A large solid sphere of diameter d attracts a small particle with a force F. If the central portion of the sphere of diameter `(d)/(2)` be removed leaving behind a cavity, then the new force of attraction becomes

To solve the problem step by step, we will analyze the situation before and after the removal of the central portion of the sphere. ### Step 1: Understand the initial conditions - We have a solid sphere with a diameter \( d \).
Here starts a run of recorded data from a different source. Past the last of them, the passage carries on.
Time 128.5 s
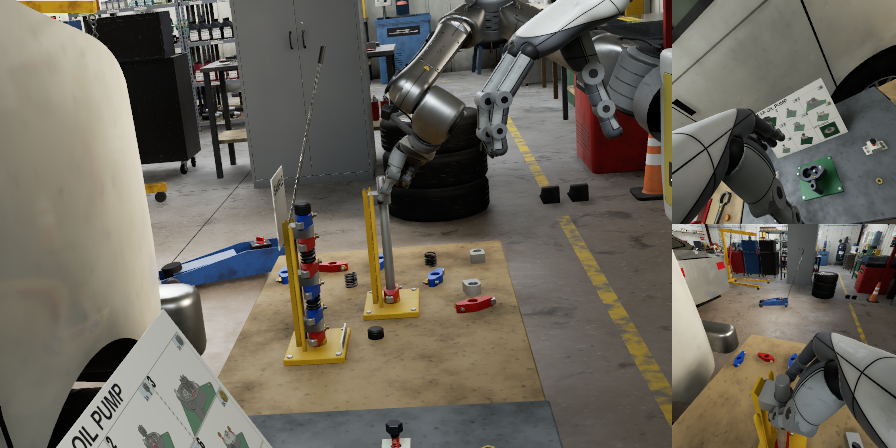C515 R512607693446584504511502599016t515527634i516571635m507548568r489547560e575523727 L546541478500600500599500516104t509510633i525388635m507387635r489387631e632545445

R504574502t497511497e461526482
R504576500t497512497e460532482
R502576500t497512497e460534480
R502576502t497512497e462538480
Therefore, the radius \( R \) of the sphere is: \[ R = \frac{d}{2} \] - A small particle with mass \( m \) is attracted to the sphere with a force \( F \). ### Step 2: Determine the initial force of attraction - The gravitational force \( F \) between the sphere and the particle is given by Newton's law of gravitation: \[ F = \frac{G M m}{(R + x)^2} \] where \( M \) is the mass of the sphere and \( x \) is the distance from the surface of the sphere to the particle. ### Step 3: Remove the central portion of the sphere - A central portion of the sphere with a diameter \( \frac{d}{2} \) is removed. This means the radius of the removed cavity is: \[ r = \frac{d}{4} \] ### Step 4: Calculate the mass of the removed portion - The volume of the original sphere is: \[ V = \frac{4}{3} \pi R^3 = \frac{4}{3} \pi \left(\frac{d}{2}\right)^3 = \frac{4}{3} \pi \frac{d^3}{8} = \frac{\pi d^3}{6} \] - The volume of the removed cavity is: \[ V_{removed} = \frac{4}{3} \pi r^3 = \frac{4}{3} \pi \left(\frac{d}{4}\right)^3 = \frac{4}{3} \pi \frac{d^3}{64} = \frac{\pi d^3}{48} \] - The mass of the removed portion \( M_{removed} \) can be calculated using the density of the sphere: \[ M_{removed} = \frac{M}{V} \times V_{removed} = \frac{M}{\frac{\pi d^3}{6}} \times \frac{\pi d^3}{48} = M \times \frac{6}{48} = \frac{M}{8} \] ### Step 5: Calculate the remaining mass of the sphere - The mass of the remaining portion \( M' \) of the sphere after removing the cavity is: \[ M' = M - M_{removed} = M - \frac{M}{8} = \frac{7M}{8} \] ### Step 6: Calculate the new force of attraction - The new force of attraction \( F' \) between the small particle and the remaining mass of the sphere is given by: \[ F' = \frac{G M' m}{(R + x)^2} = \frac{G \left(\frac{7M}{8}\right) m}{(R + x)^2} \] - Since \( F = \frac{G M m}{(R + x)^2} \), we can express \( F' \) in terms of \( F \): \[ F' = \frac{7}{8} F \] ### Conclusion - The new force of attraction after removing the central portion of the sphere is: \[ F' = \frac{7}{8} F \]